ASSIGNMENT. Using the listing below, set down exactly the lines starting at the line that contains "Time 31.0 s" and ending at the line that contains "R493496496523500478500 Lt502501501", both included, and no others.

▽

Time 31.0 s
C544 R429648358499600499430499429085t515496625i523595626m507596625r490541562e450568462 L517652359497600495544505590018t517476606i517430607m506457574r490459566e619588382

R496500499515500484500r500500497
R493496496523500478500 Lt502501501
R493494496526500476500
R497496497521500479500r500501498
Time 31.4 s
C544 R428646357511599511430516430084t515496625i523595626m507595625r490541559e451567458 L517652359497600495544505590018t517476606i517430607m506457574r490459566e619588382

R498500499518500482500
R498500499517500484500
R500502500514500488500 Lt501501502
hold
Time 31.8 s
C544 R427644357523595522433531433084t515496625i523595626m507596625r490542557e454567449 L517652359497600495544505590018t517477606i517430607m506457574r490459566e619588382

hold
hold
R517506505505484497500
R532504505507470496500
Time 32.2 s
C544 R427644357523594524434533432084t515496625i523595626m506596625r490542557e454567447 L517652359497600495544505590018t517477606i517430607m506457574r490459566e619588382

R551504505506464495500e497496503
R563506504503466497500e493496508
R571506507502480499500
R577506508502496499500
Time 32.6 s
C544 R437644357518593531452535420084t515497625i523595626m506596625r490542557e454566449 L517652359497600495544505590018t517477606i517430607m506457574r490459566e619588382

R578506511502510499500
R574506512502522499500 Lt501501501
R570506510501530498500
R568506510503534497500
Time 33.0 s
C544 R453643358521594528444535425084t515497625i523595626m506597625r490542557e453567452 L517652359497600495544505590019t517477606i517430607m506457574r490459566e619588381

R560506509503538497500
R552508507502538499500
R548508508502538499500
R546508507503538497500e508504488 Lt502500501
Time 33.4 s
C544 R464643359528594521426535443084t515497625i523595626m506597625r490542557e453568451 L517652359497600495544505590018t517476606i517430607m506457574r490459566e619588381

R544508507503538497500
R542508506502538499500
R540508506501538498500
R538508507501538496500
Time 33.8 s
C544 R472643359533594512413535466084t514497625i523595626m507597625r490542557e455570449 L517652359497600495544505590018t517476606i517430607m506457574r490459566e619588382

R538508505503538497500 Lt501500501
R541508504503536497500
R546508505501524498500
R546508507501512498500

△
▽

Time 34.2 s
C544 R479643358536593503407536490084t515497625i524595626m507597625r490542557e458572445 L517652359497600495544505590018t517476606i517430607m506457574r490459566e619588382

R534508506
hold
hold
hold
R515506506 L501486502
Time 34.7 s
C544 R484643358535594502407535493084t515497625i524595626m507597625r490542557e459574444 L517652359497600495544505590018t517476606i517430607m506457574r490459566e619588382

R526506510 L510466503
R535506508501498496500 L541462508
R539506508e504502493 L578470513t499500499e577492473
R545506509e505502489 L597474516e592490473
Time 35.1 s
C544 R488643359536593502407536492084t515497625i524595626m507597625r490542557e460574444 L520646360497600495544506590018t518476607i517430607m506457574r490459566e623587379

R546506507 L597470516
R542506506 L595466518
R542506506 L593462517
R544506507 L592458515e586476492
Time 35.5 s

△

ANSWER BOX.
Time 31.0 s
C544 R429648358499600499430499429085t515496625i523595626m507596625r490541562e450568462 L517652359497600495544505590018t517476606i517430607m506457574r490459566e619588382

R496500499515500484500r500500497
R493496496523500478500 Lt502501501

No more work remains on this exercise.